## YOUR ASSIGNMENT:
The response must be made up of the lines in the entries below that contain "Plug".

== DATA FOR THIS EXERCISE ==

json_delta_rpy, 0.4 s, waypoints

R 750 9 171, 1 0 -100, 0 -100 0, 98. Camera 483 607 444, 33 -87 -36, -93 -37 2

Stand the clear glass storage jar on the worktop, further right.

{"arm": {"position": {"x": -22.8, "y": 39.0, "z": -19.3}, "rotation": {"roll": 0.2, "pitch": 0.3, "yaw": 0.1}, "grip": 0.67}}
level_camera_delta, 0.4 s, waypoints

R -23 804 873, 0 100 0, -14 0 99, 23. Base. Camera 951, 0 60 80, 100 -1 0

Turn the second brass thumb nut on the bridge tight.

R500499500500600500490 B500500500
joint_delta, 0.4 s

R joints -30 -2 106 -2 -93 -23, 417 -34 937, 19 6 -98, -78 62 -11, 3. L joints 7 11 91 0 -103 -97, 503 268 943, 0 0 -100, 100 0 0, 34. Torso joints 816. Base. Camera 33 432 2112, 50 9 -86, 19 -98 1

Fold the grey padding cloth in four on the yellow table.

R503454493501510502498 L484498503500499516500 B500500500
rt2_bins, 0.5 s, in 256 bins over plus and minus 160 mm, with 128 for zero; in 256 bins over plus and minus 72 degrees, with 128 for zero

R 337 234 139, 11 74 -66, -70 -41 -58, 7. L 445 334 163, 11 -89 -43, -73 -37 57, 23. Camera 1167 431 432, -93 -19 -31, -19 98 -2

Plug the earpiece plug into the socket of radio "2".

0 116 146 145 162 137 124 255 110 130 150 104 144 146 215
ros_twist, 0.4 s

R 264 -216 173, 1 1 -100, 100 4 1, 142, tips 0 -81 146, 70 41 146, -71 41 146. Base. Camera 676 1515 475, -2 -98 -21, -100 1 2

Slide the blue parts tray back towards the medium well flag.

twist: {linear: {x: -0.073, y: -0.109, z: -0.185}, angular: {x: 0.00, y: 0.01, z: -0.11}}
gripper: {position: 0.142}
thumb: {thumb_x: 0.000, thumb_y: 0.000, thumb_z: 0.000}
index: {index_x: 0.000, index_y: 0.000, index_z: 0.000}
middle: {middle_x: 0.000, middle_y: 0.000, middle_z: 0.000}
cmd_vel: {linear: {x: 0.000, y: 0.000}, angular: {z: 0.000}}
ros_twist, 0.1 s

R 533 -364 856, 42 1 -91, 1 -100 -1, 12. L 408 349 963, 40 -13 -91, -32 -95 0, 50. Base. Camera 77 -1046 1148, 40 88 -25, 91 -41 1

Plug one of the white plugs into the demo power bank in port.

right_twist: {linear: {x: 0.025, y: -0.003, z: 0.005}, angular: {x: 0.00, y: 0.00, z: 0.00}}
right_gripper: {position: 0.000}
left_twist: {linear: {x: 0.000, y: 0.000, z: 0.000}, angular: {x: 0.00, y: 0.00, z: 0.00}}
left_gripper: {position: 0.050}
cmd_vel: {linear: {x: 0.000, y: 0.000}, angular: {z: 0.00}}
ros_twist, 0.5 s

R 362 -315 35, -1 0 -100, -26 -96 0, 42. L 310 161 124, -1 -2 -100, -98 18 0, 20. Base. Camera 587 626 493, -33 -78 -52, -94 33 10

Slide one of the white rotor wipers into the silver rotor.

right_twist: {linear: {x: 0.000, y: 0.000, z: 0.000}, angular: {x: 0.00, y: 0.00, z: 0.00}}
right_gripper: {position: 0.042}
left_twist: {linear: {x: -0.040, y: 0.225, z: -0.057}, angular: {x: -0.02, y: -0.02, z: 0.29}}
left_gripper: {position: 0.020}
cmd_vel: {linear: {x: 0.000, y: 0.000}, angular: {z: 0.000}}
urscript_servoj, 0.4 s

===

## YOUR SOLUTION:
Plug the earpiece plug into the socket of radio "2".
Plug one of the white plugs into the demo power bank in port.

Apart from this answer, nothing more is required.